In the field of cancer research, understanding tumor heterogeneity is crucial to accurately predict treatment response and outcome. Accurate prediction of the composition ratio of cancer cells and normal cells can greatly improve the targetedness and effectiveness of diagnosis and treatment. Recently, the DeMix method developed by Ahn et al. provides an innovative solution to this challenge. This statistical method can unmix mixed cancer transcriptomes to predict the likely proportions of tumor and stromal cells in a sample.
Solid tumor samples are often composed of multiple clonal cancer cell populations, adjacent normal tissue, stroma, and infiltrating immune cells, which are highly heterogeneous.
The highly heterogeneous structure of tumors often causes trouble for various genomic data analyses and may even introduce biases. Therefore, removing heterogeneity from mixed samples and accounting for tumor purity, i.e., the percentage of cancer cells in a tumor sample, in calculations is an important task. This task is particularly dependent on high-throughput genomic or epigenomic data, as the striking differences between cancer cells and normal cells make it possible to estimate tumor purity.
The DeMix method provides a new strategy for clinical transcriptomics by analyzing the proportion and gene expression characteristics of cancer cells in mixed samples.
It is worth noting that the DeMix method considers four possible scenarios, including: matched tumor and normal samples (with and without reference genes), and unmatched tumor and normal samples (also with and without reference genes). In these scenarios, reference genes have expression profiles that are accurately estimated based on external data covering all constituent tissue types.
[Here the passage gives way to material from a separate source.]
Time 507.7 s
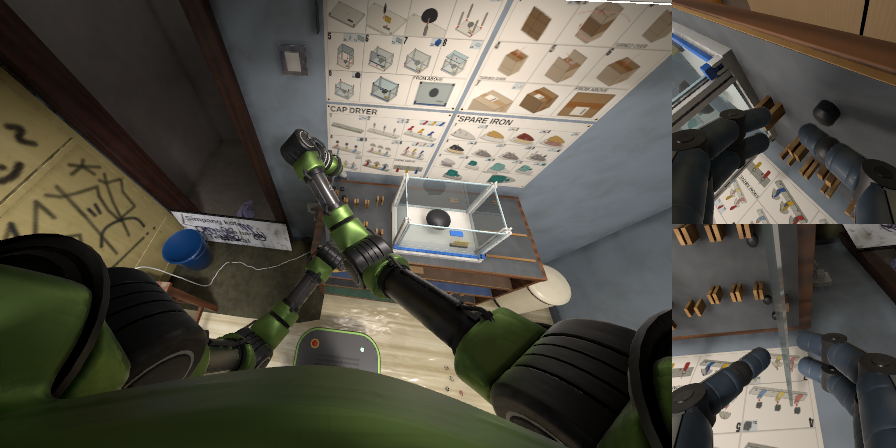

DeMix assumes that the mixed sample consists of only two types of cells: cancer cells (with unknown gene expression profiles) and normal cells (with known gene expression profiles, which can come from matched or unmatched samples). This method shows its importance when performing microarray data analysis, especially using raw data as input rather than log-transformed data as other methods do.
Specifically, DeMix first uses maximum likelihood estimation to predict gene expression and proportions of tumor cells. Then, on this basis, normal and tumor expression levels were estimated for each sample and gene.
This method analyzes data from heterogeneous tumor samples and estimates gene expression levels before the data are log-transformed. This innovation greatly improves the accuracy of predictions.
The DeMix method is very flexible and can cover four data scenarios: with or without reference genes, and with or without matched samples. Although the algorithm requires at least one gene as a reference gene, it is recommended to use at least 5 to 10 genes to mitigate the potential impact of outliers and identify the optimal combination ratio.
In practical applications, especially when processing high-throughput data, the advantages of DeMix are more obvious. Although a joint model can estimate all parameters simultaneously, its computational complexity may make it unsuitable for processing large-scale datasets.
By adaptively using DeMix in different contexts, clinical researchers can more accurately analyze and interpret the biology of cancer samples.
Overall, DeMix provides an efficient computational approach to overcome the challenges posed by tumor heterogeneity. This method not only improves our understanding of the composition of cancer cells and normal cells, but also provides new perspectives for future cancer research and treatment. With the advancement of technology, how to further improve the application accuracy of DeMix and make it suitable for more complex tumor microenvironments will be an important topic in future tumor biology research. What new developments do you think this research will bring?